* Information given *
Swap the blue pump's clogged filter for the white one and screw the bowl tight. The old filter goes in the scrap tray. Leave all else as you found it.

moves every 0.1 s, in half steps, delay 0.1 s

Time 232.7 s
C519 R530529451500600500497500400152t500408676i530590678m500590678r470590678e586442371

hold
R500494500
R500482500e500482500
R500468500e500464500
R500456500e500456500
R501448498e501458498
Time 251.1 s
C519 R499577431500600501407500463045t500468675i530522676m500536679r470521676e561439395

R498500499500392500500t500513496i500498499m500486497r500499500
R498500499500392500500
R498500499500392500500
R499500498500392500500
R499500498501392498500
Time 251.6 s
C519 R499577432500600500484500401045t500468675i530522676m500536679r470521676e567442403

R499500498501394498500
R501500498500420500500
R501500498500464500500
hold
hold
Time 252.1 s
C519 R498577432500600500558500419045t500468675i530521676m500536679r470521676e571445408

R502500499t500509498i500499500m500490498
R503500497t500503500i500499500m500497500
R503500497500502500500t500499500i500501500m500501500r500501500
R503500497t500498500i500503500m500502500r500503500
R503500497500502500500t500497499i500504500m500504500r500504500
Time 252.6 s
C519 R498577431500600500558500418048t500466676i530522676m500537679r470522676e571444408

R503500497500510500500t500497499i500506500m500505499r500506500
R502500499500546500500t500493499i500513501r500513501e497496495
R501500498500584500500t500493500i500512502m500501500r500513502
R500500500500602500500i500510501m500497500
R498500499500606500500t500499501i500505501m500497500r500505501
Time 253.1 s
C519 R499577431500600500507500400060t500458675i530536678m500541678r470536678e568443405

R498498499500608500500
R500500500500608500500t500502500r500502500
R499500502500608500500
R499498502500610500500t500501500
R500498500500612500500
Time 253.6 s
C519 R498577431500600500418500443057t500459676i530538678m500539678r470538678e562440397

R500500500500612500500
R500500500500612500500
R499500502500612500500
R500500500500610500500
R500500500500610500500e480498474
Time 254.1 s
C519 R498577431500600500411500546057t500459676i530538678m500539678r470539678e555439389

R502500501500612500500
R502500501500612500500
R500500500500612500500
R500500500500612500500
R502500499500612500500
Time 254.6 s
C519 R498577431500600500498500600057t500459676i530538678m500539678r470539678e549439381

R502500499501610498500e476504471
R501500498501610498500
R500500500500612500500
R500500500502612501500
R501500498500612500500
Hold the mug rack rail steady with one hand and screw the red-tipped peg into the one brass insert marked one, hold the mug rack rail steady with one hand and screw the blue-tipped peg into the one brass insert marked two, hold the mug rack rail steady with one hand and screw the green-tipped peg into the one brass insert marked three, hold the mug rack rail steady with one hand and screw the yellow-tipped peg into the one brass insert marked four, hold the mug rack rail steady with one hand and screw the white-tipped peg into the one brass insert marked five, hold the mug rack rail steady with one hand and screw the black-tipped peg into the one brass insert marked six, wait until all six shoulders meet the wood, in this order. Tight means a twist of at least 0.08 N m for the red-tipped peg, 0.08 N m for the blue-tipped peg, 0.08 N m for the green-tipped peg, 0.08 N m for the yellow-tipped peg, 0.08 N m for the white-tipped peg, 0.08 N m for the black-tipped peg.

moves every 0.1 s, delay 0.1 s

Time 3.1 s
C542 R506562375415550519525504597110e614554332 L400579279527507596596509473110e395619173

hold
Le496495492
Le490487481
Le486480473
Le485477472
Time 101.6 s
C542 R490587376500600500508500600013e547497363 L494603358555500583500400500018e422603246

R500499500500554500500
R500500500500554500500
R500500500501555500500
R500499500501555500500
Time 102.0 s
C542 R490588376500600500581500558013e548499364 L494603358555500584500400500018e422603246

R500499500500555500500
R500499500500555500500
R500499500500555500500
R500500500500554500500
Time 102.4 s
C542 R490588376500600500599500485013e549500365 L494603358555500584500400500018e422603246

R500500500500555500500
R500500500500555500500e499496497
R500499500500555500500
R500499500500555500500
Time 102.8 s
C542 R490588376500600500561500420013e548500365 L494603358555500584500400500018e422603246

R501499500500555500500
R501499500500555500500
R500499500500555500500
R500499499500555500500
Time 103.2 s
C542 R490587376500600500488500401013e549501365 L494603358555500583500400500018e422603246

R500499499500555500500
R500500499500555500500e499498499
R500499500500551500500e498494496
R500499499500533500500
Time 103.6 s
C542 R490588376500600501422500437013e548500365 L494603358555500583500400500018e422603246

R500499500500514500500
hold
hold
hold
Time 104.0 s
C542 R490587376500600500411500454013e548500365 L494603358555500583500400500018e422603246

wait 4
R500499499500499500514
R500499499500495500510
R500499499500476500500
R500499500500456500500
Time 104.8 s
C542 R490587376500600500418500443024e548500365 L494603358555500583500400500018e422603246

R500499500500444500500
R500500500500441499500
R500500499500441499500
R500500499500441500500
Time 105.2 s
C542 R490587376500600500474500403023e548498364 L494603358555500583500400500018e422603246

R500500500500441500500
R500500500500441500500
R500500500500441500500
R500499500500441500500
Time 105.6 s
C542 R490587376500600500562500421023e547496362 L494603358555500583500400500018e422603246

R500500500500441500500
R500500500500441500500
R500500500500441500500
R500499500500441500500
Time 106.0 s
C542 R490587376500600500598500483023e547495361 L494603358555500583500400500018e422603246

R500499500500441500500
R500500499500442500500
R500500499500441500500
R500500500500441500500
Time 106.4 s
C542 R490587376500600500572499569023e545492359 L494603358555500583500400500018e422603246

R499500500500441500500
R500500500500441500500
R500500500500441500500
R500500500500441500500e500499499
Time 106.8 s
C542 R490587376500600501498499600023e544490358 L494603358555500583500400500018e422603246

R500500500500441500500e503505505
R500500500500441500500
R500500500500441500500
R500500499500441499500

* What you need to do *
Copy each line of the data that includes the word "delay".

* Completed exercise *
moves every 0.1 s, in half steps, delay 0.1 s
moves every 0.1 s, delay 0.1 s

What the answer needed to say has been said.